Внутри агония, снаружи — лёд. Никто никогда не увидит на моём лице сомнений, если речь касается семьи. Я не мог позволить ему жить. Покуда где-то рядом с моими детьми и женой есть такой человек, я потеряю покой. И знаю, что потом…Когда умру я встречусь со всеми теми, чьи души забрал, но… Я готов брать на себя эту ответственность. Готов и буду её брать, потому как по-другому просто не могу.

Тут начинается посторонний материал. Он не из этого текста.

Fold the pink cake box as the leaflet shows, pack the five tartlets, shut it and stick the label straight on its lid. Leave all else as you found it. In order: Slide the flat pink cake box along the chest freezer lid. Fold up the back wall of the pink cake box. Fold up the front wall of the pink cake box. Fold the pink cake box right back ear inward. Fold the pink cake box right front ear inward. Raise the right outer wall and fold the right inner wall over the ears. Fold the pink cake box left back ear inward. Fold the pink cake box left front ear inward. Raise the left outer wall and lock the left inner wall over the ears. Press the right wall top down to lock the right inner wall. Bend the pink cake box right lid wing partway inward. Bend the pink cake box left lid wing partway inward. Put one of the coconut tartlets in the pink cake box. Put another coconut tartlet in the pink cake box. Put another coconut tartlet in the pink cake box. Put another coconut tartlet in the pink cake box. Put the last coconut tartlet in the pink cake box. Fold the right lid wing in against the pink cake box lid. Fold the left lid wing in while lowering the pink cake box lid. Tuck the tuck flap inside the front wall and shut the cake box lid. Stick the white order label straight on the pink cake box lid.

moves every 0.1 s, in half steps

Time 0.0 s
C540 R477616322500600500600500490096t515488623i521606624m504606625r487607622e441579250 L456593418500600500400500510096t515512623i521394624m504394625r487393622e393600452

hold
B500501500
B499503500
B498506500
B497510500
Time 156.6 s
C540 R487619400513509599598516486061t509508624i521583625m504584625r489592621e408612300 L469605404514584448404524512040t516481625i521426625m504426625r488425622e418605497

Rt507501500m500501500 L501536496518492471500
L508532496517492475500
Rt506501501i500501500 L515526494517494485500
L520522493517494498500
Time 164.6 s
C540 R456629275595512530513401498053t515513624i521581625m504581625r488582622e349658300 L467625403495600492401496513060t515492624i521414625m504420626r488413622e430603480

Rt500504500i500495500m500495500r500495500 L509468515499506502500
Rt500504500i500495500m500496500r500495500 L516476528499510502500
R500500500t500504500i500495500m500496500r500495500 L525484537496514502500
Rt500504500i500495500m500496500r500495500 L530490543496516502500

Приезжаю в одну из каких-то блат хат, захожу через чёрный ход, чтобы никого не шокировать в таком виде. Моюсь, переодеваюсь, смотрю в зеркало. Зависаю. Рука в хлам, рожа…Рожа просто как непроницаемая маска. Я помню, как был другим. Я это помню. Глаза были живыми. Я порой улавливаю те вайбы, но только рядом с Катюхой. Всё остальное время я словно монумент. Что со мной стало за какие-то жалкие четыре года…
Я — отражение своего отца. Это пугает меня больше всего. Потому как я не хочу им быть. Я не хочу однажды проснуться и понять, что мои дети ненавидят меня. Что моя женщина меня боится. Что я довожу её до слёз каждый божий день и уже ничего при этом не чувствую.
Закрываю глаза, думая о матери. О Кате. Об Анне. О всех женщинах, которых так или иначе успел разочаровать.
Тяжёлый груз на душе мешает, но мне нужно ехать к ней. Мне нужно думать в первую очередь о ней и своём ребенке.
Поэтому собирая всю боль в кулак, я еду в тот самый дом, способный залечивать раны.
Время на часах уже три. Я знаю, что скорее всего, она спит. Ведь за весь день она столько пережила. И я всё ещё не перестаю удивляться насколько она у меня сильная. Характерная. Бойкая.